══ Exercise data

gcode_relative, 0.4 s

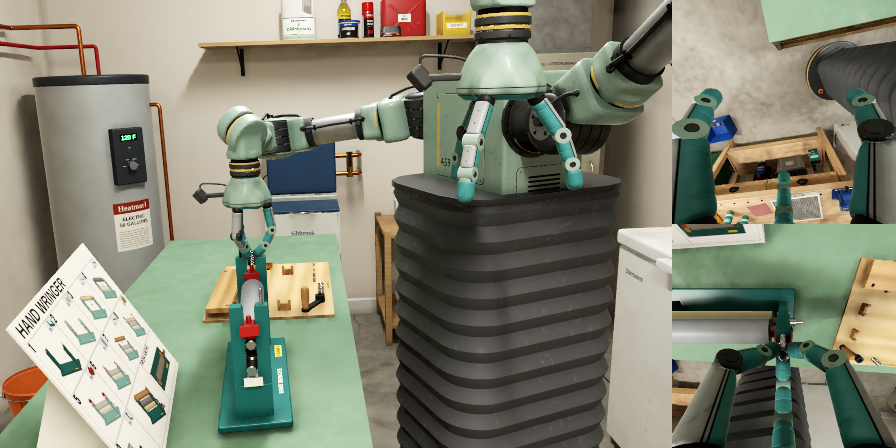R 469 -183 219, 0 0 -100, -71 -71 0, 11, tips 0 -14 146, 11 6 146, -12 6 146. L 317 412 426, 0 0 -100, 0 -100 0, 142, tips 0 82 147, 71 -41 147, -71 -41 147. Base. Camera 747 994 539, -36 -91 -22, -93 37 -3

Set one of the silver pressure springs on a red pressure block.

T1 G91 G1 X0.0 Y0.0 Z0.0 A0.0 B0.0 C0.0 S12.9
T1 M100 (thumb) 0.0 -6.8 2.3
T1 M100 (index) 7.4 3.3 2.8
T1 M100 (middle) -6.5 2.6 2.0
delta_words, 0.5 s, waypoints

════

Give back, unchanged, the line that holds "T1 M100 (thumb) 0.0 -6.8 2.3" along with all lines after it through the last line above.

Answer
T1 M100 (thumb) 0.0 -6.8 2.3
T1 M100 (index) 7.4 3.3 2.8
T1 M100 (middle) -6.5 2.6 2.0
delta_words, 0.5 s, waypoints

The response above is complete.